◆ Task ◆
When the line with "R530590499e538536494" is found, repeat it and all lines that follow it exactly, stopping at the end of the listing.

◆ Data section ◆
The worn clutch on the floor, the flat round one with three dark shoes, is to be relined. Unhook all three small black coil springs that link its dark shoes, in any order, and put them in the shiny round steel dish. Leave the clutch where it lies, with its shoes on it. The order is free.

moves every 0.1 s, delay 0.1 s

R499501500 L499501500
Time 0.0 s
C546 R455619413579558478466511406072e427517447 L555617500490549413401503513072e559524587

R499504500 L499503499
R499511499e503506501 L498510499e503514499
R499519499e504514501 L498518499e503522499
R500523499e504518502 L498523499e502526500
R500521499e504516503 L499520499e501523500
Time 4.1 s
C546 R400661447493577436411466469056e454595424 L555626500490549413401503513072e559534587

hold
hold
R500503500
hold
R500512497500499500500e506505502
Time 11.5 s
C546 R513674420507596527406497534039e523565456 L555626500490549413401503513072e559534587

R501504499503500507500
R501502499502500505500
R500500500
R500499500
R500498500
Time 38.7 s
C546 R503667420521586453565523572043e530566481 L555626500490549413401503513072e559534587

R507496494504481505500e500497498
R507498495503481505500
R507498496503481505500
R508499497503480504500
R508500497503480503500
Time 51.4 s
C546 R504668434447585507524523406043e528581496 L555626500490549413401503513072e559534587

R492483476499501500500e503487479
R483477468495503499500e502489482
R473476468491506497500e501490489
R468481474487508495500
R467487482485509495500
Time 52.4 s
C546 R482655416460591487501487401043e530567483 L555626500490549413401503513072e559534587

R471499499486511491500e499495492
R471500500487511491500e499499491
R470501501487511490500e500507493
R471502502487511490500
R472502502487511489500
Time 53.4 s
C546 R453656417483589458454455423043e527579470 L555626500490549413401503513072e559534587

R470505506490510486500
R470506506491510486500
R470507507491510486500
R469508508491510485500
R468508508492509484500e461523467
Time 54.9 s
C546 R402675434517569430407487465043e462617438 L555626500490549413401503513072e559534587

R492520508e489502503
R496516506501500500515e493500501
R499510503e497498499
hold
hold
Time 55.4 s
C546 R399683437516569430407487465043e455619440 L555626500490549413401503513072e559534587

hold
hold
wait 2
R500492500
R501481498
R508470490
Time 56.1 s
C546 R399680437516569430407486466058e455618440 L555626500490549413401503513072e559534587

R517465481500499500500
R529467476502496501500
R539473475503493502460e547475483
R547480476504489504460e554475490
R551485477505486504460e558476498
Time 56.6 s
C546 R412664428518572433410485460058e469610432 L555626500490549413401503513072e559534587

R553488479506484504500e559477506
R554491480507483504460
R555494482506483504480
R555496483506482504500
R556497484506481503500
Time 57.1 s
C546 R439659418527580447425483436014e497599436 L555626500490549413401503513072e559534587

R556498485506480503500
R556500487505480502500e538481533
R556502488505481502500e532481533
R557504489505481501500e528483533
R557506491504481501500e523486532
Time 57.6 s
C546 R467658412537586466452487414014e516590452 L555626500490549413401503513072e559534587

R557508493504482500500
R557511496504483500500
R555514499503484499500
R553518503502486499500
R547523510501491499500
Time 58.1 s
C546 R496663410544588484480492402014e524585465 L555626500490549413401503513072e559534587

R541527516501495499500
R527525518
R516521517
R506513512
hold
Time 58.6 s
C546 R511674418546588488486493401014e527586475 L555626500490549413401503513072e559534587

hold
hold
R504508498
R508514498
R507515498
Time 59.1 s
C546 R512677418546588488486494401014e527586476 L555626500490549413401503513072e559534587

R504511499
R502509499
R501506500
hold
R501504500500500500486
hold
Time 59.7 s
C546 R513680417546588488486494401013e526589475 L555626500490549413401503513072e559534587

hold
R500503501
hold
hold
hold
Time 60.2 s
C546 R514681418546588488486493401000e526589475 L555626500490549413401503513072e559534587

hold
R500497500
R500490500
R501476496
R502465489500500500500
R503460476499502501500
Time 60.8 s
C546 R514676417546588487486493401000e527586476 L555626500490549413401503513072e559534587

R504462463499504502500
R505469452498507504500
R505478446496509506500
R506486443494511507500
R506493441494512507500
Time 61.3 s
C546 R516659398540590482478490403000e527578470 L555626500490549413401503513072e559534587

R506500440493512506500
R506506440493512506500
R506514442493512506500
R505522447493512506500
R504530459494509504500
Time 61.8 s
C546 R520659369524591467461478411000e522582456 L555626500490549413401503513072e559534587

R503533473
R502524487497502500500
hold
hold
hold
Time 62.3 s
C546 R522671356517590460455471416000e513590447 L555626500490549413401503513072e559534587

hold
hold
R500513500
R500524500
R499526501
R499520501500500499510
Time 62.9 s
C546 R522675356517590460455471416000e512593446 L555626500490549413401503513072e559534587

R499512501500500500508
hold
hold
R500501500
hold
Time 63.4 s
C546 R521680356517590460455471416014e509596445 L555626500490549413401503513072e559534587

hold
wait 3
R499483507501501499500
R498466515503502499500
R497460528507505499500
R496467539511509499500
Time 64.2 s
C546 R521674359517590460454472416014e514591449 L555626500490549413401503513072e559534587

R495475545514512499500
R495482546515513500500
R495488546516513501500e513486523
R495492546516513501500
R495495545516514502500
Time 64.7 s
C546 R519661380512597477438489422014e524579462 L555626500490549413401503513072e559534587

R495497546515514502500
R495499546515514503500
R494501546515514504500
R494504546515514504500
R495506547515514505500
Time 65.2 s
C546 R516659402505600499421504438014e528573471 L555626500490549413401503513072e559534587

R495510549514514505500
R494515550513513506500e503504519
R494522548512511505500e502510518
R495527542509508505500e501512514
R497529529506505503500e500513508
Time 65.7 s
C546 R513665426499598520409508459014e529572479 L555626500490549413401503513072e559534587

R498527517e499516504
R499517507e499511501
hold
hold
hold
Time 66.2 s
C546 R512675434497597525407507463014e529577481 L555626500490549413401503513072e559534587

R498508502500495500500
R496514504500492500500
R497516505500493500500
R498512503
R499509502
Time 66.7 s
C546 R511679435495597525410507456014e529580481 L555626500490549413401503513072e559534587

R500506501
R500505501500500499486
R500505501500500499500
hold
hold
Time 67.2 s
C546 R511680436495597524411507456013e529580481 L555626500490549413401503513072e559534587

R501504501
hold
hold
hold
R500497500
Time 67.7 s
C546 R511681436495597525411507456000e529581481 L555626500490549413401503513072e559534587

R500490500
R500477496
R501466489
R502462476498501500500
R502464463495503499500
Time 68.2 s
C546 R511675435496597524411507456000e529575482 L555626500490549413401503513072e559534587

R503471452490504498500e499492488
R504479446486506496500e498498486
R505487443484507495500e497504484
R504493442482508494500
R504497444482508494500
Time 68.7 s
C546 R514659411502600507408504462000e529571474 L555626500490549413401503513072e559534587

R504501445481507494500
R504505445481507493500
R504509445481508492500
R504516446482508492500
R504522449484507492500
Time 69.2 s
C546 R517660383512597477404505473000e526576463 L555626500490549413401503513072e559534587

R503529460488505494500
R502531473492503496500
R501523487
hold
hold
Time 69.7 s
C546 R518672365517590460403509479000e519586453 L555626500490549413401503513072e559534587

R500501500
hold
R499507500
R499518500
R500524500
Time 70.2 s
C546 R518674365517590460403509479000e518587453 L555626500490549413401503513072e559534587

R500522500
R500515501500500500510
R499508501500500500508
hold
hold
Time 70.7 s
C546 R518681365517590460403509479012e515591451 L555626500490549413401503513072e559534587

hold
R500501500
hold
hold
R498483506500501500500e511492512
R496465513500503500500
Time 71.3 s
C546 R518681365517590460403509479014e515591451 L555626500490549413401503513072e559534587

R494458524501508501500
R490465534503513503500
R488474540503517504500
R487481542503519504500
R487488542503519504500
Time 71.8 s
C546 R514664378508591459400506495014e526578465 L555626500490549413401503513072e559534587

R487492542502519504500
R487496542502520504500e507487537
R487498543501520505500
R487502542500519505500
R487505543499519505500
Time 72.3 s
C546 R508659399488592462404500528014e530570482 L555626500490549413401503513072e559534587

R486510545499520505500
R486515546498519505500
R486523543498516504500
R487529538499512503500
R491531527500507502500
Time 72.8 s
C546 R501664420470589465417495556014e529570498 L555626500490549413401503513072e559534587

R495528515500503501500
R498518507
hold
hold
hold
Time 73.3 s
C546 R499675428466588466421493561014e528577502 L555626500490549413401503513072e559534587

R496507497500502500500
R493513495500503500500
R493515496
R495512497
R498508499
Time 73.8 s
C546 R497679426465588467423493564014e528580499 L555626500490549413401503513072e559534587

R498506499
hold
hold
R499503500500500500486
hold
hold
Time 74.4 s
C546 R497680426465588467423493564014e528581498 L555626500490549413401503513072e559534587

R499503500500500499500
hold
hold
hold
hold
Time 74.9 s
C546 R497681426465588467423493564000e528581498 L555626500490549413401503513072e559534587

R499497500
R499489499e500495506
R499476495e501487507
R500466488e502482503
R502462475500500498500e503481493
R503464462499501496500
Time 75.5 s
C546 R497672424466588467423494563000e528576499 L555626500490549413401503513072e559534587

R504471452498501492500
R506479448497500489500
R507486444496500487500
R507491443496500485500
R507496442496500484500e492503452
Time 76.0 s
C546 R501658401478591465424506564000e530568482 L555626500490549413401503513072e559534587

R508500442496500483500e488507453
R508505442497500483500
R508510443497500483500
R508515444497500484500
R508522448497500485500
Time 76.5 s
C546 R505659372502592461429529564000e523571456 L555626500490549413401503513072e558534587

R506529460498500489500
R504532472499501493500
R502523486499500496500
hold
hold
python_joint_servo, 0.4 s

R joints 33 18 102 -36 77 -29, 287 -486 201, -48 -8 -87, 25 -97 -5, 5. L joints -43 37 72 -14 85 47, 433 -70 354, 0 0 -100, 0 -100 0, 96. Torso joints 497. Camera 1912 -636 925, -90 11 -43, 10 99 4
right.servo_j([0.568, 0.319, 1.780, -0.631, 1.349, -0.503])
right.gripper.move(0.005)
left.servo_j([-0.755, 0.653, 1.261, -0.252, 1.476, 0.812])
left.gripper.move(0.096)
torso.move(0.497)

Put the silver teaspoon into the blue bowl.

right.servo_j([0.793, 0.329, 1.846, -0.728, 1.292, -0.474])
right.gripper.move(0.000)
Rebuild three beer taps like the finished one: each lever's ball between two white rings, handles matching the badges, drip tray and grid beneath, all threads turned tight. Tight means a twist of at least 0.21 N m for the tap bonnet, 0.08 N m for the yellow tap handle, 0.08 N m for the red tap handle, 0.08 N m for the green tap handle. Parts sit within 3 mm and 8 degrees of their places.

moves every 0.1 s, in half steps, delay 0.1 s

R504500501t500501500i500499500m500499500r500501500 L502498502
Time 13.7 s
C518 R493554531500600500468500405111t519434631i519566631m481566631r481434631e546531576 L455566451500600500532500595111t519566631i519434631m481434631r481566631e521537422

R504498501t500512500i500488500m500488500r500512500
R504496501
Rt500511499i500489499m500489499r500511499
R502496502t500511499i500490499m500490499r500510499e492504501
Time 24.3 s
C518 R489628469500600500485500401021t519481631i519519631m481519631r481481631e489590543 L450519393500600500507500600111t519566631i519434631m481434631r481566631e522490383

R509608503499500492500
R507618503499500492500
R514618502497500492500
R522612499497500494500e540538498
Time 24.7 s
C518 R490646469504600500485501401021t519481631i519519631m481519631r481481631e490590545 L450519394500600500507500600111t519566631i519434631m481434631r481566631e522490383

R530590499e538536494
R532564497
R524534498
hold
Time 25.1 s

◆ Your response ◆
R530590499e538536494
R532564497
R524534498
hold
Time 25.1 s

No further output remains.